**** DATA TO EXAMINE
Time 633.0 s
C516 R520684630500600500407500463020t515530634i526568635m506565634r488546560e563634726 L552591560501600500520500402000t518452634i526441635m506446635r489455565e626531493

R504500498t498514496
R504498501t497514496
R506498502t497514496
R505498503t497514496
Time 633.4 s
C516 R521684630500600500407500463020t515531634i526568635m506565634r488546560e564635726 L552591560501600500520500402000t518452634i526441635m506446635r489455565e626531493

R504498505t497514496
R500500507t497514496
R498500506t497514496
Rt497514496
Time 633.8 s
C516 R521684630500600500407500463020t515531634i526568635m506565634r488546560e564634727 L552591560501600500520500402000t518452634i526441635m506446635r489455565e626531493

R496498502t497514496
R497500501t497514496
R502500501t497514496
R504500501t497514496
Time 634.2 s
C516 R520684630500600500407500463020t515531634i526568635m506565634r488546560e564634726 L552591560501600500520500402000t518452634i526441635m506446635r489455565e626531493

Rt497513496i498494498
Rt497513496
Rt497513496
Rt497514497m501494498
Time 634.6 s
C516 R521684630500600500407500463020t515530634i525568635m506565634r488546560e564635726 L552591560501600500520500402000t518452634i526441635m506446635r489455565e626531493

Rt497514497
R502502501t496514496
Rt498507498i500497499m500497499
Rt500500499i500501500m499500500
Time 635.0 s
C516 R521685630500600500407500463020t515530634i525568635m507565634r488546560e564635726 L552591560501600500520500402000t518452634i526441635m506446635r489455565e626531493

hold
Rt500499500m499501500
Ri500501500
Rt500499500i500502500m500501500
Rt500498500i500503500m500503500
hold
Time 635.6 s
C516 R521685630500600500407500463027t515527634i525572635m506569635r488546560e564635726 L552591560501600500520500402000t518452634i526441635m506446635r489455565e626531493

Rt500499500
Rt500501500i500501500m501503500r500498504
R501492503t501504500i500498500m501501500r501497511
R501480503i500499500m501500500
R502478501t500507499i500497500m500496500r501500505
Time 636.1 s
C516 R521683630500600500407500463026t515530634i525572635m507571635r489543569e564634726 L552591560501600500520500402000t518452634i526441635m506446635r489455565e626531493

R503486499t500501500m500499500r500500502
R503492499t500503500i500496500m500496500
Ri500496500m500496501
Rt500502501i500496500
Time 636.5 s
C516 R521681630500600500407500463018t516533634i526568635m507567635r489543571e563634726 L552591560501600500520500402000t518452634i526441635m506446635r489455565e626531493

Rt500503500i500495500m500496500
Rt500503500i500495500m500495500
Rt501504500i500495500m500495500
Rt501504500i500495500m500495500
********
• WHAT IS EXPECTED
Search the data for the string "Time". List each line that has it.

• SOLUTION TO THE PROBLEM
Time 633.0 s
Time 633.4 s
Time 633.8 s
Time 634.2 s
Time 634.6 s
Time 635.0 s
Time 635.6 s
Time 636.1 s
Time 636.5 s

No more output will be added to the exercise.